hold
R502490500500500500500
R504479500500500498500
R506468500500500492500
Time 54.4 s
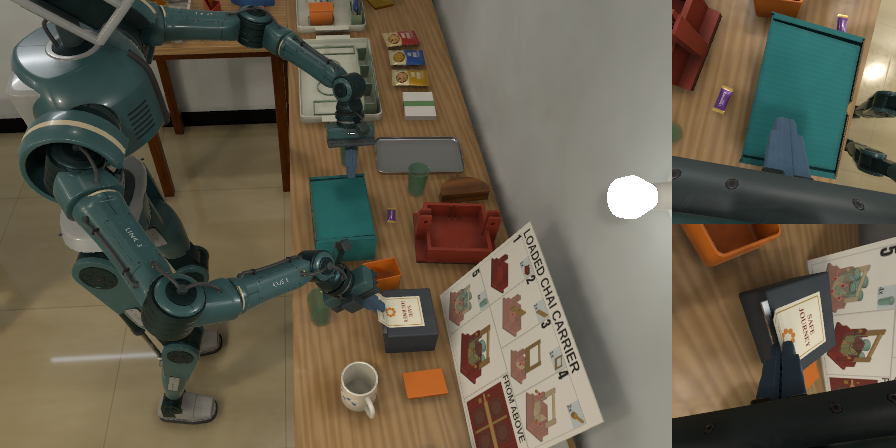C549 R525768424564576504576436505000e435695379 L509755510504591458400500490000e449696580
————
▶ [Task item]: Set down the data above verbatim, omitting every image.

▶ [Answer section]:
hold
R502490500500500500500
R504479500500500498500
R506468500500500492500
Time 54.4 s
C549 R525768424564576504576436505000e435695379 L509755510504591458400500490000e449696580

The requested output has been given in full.